隻是皇帝陛下當時聽到這個提議,自然否覺了。
“朕為天下之主,而非老秦國一國之主。六國人眾,而我秦國人寡。若保老秦國之利,必定逼六國百姓心滋反意。”
王綰複作揖。
“皇帝陛下所言極是。臣也以為如此。”
王戊開始搖擺不定了。
太子這是革軍功爵製的節奏,瞧著其他將軍的神色,他們是支持太子的。
王賁則曰:
“陛下,臣以為,太子之奏議,未必不可許。陛下心懷天下,願以六國人為秦人,可是黔首愚昧,目光短淺,未能有陛下之胸懷。

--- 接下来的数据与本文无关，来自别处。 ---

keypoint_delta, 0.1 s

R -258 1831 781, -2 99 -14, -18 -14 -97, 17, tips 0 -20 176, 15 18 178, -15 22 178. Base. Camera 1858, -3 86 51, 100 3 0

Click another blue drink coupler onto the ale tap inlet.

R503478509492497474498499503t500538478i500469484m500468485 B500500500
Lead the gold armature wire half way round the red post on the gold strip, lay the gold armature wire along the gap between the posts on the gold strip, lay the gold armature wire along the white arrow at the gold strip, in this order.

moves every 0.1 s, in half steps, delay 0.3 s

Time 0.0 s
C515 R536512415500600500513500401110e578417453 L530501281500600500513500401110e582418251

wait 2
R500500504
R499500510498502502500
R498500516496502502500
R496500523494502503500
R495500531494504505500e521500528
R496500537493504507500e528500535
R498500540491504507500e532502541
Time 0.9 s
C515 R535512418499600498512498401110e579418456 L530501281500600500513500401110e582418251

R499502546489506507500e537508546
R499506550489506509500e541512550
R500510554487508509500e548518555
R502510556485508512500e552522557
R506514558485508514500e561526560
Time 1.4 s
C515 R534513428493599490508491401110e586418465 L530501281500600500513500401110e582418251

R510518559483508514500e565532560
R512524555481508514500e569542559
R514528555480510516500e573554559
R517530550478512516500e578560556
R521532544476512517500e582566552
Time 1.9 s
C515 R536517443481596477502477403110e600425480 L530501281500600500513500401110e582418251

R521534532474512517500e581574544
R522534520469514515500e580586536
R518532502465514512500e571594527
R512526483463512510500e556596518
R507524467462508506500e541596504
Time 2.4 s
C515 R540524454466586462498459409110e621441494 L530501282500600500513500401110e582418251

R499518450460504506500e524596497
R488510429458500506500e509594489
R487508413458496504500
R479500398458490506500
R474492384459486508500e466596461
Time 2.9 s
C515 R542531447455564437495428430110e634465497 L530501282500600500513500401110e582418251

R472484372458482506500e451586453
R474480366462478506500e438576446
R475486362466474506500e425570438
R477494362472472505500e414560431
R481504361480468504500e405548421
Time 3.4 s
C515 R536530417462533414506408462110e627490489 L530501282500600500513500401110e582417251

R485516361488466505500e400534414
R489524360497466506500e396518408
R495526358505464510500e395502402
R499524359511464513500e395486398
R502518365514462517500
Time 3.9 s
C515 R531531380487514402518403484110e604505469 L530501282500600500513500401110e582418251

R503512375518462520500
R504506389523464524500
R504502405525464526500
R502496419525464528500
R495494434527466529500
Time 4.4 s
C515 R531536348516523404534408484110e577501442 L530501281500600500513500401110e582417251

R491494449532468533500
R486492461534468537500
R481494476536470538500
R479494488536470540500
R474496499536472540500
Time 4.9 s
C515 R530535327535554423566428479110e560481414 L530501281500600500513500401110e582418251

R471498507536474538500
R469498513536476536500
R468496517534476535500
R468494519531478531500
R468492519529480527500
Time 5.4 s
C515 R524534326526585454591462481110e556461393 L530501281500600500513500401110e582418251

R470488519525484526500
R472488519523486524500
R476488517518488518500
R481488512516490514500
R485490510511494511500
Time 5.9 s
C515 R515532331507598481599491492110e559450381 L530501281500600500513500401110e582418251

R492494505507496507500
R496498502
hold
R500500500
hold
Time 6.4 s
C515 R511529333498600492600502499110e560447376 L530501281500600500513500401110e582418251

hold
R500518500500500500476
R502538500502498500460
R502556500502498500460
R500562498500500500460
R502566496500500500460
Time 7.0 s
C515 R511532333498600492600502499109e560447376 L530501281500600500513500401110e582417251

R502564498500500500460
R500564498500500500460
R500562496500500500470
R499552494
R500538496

若是不加以安撫老秦人,再無戰事,軍功爵製,實為秦國之毒。長此以往,老秦人勢必不會再像往常一般擁護秦國。”
這話被王賁說出來,在場諸位,自然心裡皆一陣發涼。
秦國若是不為老秦人擁戴,那還能是秦國嗎。
扶蘇倒是沒想到,王賁竟然在這件事上表現的這樣開明。
“陛下,我秦滅六國,實則為兼並,並非改朝換代。老秦人方為我秦國根基,秦人久居邊地,苦楚極多。而陛下為老秦人效忠之主,若是陛下都不肯為老秦人謀劃利益,還有誰能為老秦人謀利呢。”
扶蘇這話說的,隻給嬴政一個人留了條後路。
王賁聽了,不由得再次側目看扶蘇。
嬴政一時間麵色一青,右手更是微微握拳。
趙高聽著,心頭很是緊張。趙高眼睛咪成兩條細縫,雙手微微絞起,這父子兩剛重逢便上綱上線……
扶蘇的威信,就是在不斷的對抗嬴政的過程中建立起來的。
皇權之下,眾人皆為仆。
唯有扶蘇,敢做他們不敢的做的事情。
在場諸位武將,又都是征戰沙場的勇士。對於敢公然反抗嬴政的人,自然尤為佩服。
扶蘇早就成了嬴政的政治生涯之中的對手。
麵對這對手的挑釁,嬴政欣然接了下來。
“朕為天下共主,為天下人謀之。今以天下百姓以國分等級,六國人如何心服。若朕在開國之初,就為日後留下這樣的隱患,我大秦如何萬世!”
這就是矛盾所在。
嬴政想要啃下六國人的人心,而扶蘇想要彌補老秦人的利益。
嬴政的出發點本身沒有問題,隻是他被困在時空的局限裡,他的思維認知局限在過去的一千年曆史上,而他本身就是皇帝製度最大受益者,思考問題,也是站在法家的角度上。
扶蘇想了想,嬴政如今,應該已經是察覺到了軍功製度之害。否則他一開始就對王賁的進言加以駁斥了。
“臣以為,此事可兩全。軍功之製既然如今弊端儘顯,自然當革除。到了此時,臣以為,百萬之軍,已經到了不得不裁之時。”
裁軍!?
一年多不見,太子莫不是瘋了?
這個時候,眾臣不會認為扶蘇是明智。
嬴政的心劇烈的跳了一下。
“此言為真?”
嬴政一挑眉,扶蘇自然感到了這件事的壓力。
“我秦國養民,主要為耕戰體係,如今天下數百萬之眾。還是靠軍功晉升,但是眼下沒有戰事,不隻是我老秦人不滿,六國百姓也難以順秦。”
“是故臣以為,如今到了裁百萬之軍,建立常備之師的時候。軍隊內部的等級,隻按照類型給予不同待遇,再以入行伍年限分彆給予補貼,備國家之急。”